The second practice opportunity came during a trip to Mexico City with a friend from Los Angeles. I could practice navigating a menu in a foreign country with a dining companion so accustomed to orthorexia-type ordering she wouldn't even notice. 

It worked! After five days of practicing saying things like "No puedo comer harina" and "¿Esto contiene maíz?" I was feeling confident to take my new self-care tool back to the States. 

I'm not going to lie and say it's been easy peasy since implementing my new way of eating. I did have to discover new things I like to cook and eat at home––thankfully, there are plenty of good cookbooks to help. I recently treated myself to some new cookware and kitchen gadgets, which was fun in a #adulting kinda way. Making groceries is a little more daunting as I stop and read every label these days. Dining out in New Orleans, I don't always have the most exciting choice on the menu, and cross-contamination is a real problem no matter how well I communicate my needs. And I miss my occasional gas station fried chicken the most. 

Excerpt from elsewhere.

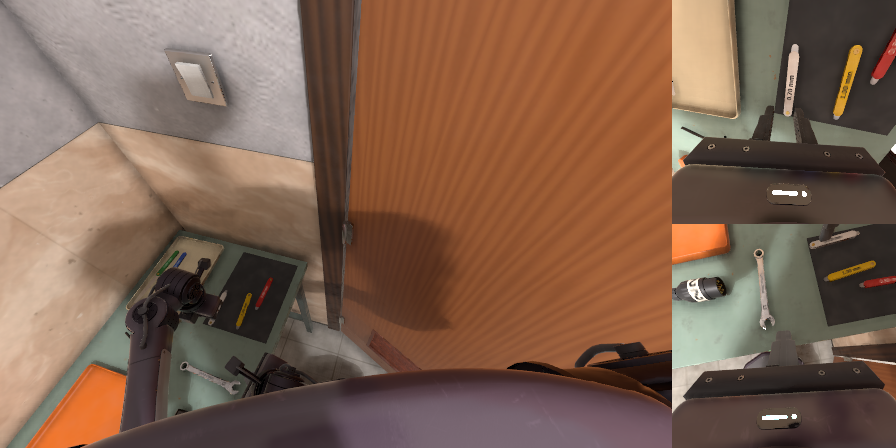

But the benefits (feeling good in my body, sleeping through the night, little to no midday or evening fatigue, the heart palpitations are gone, as is my bald spot) definitely outweigh the cost. So for that, I can finally answer that very annoying but important question, "How willing are you to put your health above all?" with a wholehearted, very loud TEN.  

 

[1]  It's probably not a coincidence that the planet Chiron is in my 10th house of career and public life within the embodiment sign of Taurus. That tells me the wound around my "body stuff" will be a lifelong journey, always returning so that I can find deeper healing. And further, it shows me that I am in the right profession––helping women find freedom from their own "body stuff."

 

[2]Full disclosure: I struggled with whether to include this photo, since it shows me eating stereotypical "diet food," and I’ve worked hard for a long time to get away from a dieting mindset. But this is a lot of what I eat right now, because it’s what makes my body feel good. And I’m not going to judge myself for that.